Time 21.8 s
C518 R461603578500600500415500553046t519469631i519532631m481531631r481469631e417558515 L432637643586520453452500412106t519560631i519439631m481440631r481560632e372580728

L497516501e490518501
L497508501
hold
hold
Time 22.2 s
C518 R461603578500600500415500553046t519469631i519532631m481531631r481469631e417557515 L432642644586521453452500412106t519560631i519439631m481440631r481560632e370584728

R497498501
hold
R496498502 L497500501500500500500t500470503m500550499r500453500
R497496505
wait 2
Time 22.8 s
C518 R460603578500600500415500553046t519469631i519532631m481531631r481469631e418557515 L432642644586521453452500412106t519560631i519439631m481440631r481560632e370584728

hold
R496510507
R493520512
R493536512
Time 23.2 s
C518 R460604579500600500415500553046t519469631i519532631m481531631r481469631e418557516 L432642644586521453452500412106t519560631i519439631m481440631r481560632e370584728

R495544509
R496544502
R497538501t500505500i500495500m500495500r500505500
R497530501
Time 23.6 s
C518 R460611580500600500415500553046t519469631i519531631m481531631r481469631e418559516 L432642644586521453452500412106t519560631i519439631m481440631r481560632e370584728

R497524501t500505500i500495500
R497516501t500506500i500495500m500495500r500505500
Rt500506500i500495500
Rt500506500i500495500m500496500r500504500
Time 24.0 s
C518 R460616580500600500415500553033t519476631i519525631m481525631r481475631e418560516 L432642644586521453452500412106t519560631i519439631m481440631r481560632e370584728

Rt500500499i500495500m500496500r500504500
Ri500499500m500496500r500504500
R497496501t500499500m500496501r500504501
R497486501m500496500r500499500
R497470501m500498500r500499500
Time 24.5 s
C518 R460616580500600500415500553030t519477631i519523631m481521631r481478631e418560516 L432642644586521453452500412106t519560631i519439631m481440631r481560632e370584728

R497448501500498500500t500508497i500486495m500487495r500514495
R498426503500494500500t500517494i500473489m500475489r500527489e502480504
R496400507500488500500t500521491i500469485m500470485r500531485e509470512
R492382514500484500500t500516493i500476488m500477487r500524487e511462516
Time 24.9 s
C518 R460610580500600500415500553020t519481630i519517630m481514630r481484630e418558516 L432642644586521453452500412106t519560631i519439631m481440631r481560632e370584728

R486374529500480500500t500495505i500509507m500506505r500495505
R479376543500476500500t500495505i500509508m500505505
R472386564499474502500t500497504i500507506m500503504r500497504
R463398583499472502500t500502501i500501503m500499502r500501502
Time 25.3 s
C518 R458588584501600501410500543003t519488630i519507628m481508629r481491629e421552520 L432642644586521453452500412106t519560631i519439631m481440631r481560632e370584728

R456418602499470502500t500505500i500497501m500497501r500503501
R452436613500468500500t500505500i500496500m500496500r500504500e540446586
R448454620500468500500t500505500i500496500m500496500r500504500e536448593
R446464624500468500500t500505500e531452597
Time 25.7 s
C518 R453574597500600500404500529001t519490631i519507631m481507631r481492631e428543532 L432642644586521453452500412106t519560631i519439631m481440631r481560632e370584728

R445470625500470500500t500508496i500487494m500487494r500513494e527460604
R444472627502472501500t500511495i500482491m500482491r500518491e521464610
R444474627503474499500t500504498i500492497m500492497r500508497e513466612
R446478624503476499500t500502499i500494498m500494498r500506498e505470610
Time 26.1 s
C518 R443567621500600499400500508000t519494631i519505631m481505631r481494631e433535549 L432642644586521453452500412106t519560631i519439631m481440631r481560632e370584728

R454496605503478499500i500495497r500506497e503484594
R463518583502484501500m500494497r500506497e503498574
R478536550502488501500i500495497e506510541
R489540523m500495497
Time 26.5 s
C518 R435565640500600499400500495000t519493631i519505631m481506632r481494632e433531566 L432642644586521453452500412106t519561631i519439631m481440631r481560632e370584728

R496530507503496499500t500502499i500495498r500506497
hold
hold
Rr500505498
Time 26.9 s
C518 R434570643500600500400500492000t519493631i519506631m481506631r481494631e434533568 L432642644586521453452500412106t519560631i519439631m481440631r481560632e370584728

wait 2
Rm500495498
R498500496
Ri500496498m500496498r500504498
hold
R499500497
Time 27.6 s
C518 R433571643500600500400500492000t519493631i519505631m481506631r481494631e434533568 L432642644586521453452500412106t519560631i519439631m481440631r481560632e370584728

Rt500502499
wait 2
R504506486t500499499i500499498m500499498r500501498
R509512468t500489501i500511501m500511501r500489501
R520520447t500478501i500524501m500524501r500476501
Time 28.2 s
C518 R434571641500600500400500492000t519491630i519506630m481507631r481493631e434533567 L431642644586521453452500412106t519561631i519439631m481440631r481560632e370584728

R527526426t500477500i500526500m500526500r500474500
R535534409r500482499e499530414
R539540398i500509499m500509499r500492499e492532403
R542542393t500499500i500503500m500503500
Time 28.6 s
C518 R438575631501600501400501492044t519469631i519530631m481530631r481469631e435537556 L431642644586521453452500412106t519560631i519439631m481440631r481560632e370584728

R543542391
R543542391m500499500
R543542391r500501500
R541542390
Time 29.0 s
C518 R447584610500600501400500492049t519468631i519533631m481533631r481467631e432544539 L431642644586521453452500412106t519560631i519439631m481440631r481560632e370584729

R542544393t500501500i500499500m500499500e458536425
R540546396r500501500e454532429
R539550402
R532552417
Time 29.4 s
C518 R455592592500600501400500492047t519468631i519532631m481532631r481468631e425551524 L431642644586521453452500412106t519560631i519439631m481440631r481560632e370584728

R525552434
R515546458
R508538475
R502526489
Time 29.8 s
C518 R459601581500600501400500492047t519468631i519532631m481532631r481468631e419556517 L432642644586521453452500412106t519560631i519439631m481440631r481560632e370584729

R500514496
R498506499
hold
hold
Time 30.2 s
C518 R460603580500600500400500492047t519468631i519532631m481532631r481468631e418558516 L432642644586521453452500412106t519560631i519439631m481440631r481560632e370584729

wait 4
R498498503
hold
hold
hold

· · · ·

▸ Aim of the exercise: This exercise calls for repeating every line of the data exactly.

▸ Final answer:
Time 21.8 s
C518 R461603578500600500415500553046t519469631i519532631m481531631r481469631e417558515 L432637643586520453452500412106t519560631i519439631m481440631r481560632e372580728

L497516501e490518501
L497508501
hold
hold
Time 22.2 s
C518 R461603578500600500415500553046t519469631i519532631m481531631r481469631e417557515 L432642644586521453452500412106t519560631i519439631m481440631r481560632e370584728

R497498501
hold
R496498502 L497500501500500500500t500470503m500550499r500453500
R497496505
wait 2
Time 22.8 s
C518 R460603578500600500415500553046t519469631i519532631m481531631r481469631e418557515 L432642644586521453452500412106t519560631i519439631m481440631r481560632e370584728

hold
R496510507
R493520512
R493536512
Time 23.2 s
C518 R460604579500600500415500553046t519469631i519532631m481531631r481469631e418557516 L432642644586521453452500412106t519560631i519439631m481440631r481560632e370584728

R495544509
R496544502
R497538501t500505500i500495500m500495500r500505500
R497530501
Time 23.6 s
C518 R460611580500600500415500553046t519469631i519531631m481531631r481469631e418559516 L432642644586521453452500412106t519560631i519439631m481440631r481560632e370584728

R497524501t500505500i500495500
R497516501t500506500i500495500m500495500r500505500
Rt500506500i500495500
Rt500506500i500495500m500496500r500504500
Time 24.0 s
C518 R460616580500600500415500553033t519476631i519525631m481525631r481475631e418560516 L432642644586521453452500412106t519560631i519439631m481440631r481560632e370584728

Rt500500499i500495500m500496500r500504500
Ri500499500m500496500r500504500
R497496501t500499500m500496501r500504501
R497486501m500496500r500499500
R497470501m500498500r500499500
Time 24.5 s
C518 R460616580500600500415500553030t519477631i519523631m481521631r481478631e418560516 L432642644586521453452500412106t519560631i519439631m481440631r481560632e370584728

R497448501500498500500t500508497i500486495m500487495r500514495
R498426503500494500500t500517494i500473489m500475489r500527489e502480504
R496400507500488500500t500521491i500469485m500470485r500531485e509470512
R492382514500484500500t500516493i500476488m500477487r500524487e511462516
Time 24.9 s
C518 R460610580500600500415500553020t519481630i519517630m481514630r481484630e418558516 L432642644586521453452500412106t519560631i519439631m481440631r481560632e370584728

R486374529500480500500t500495505i500509507m500506505r500495505
R479376543500476500500t500495505i500509508m500505505
R472386564499474502500t500497504i500507506m500503504r500497504
R463398583499472502500t500502501i500501503m500499502r500501502
Time 25.3 s
C518 R458588584501600501410500543003t519488630i519507628m481508629r481491629e421552520 L432642644586521453452500412106t519560631i519439631m481440631r481560632e370584728

R456418602499470502500t500505500i500497501m500497501r500503501
R452436613500468500500t500505500i500496500m500496500r500504500e540446586
R448454620500468500500t500505500i500496500m500496500r500504500e536448593
R446464624500468500500t500505500e531452597
Time 25.7 s
C518 R453574597500600500404500529001t519490631i519507631m481507631r481492631e428543532 L432642644586521453452500412106t519560631i519439631m481440631r481560632e370584728

R445470625500470500500t500508496i500487494m500487494r500513494e527460604
R444472627502472501500t500511495i500482491m500482491r500518491e521464610
R444474627503474499500t500504498i500492497m500492497r500508497e513466612
R446478624503476499500t500502499i500494498m500494498r500506498e505470610
Time 26.1 s
C518 R443567621500600499400500508000t519494631i519505631m481505631r481494631e433535549 L432642644586521453452500412106t519560631i519439631m481440631r481560632e370584728

R454496605503478499500i500495497r500506497e503484594
R463518583502484501500m500494497r500506497e503498574
R478536550502488501500i500495497e506510541
R489540523m500495497
Time 26.5 s
C518 R435565640500600499400500495000t519493631i519505631m481506632r481494632e433531566 L432642644586521453452500412106t519561631i519439631m481440631r481560632e370584728

R496530507503496499500t500502499i500495498r500506497
hold
hold
Rr500505498
Time 26.9 s
C518 R434570643500600500400500492000t519493631i519506631m481506631r481494631e434533568 L432642644586521453452500412106t519560631i519439631m481440631r481560632e370584728

wait 2
Rm500495498
R498500496
Ri500496498m500496498r500504498
hold
R499500497
Time 27.6 s
C518 R433571643500600500400500492000t519493631i519505631m481506631r481494631e434533568 L432642644586521453452500412106t519560631i519439631m481440631r481560632e370584728

Rt500502499
wait 2
R504506486t500499499i500499498m500499498r500501498
R509512468t500489501i500511501m500511501r500489501
R520520447t500478501i500524501m500524501r500476501
Time 28.2 s
C518 R434571641500600500400500492000t519491630i519506630m481507631r481493631e434533567 L431642644586521453452500412106t519561631i519439631m481440631r481560632e370584728

R527526426t500477500i500526500m500526500r500474500
R535534409r500482499e499530414
R539540398i500509499m500509499r500492499e492532403
R542542393t500499500i500503500m500503500
Time 28.6 s
C518 R438575631501600501400501492044t519469631i519530631m481530631r481469631e435537556 L431642644586521453452500412106t519560631i519439631m481440631r481560632e370584728

R543542391
R543542391m500499500
R543542391r500501500
R541542390
Time 29.0 s
C518 R447584610500600501400500492049t519468631i519533631m481533631r481467631e432544539 L431642644586521453452500412106t519560631i519439631m481440631r481560632e370584729

R542544393t500501500i500499500m500499500e458536425
R540546396r500501500e454532429
R539550402
R532552417
Time 29.4 s
C518 R455592592500600501400500492047t519468631i519532631m481532631r481468631e425551524 L431642644586521453452500412106t519560631i519439631m481440631r481560632e370584728

R525552434
R515546458
R508538475
R502526489
Time 29.8 s
C518 R459601581500600501400500492047t519468631i519532631m481532631r481468631e419556517 L432642644586521453452500412106t519560631i519439631m481440631r481560632e370584729

R500514496
R498506499
hold
hold
Time 30.2 s
C518 R460603580500600500400500492047t519468631i519532631m481532631r481468631e418558516 L432642644586521453452500412106t519560631i519439631m481440631r481560632e370584729

wait 4
R498498503
hold
hold
hold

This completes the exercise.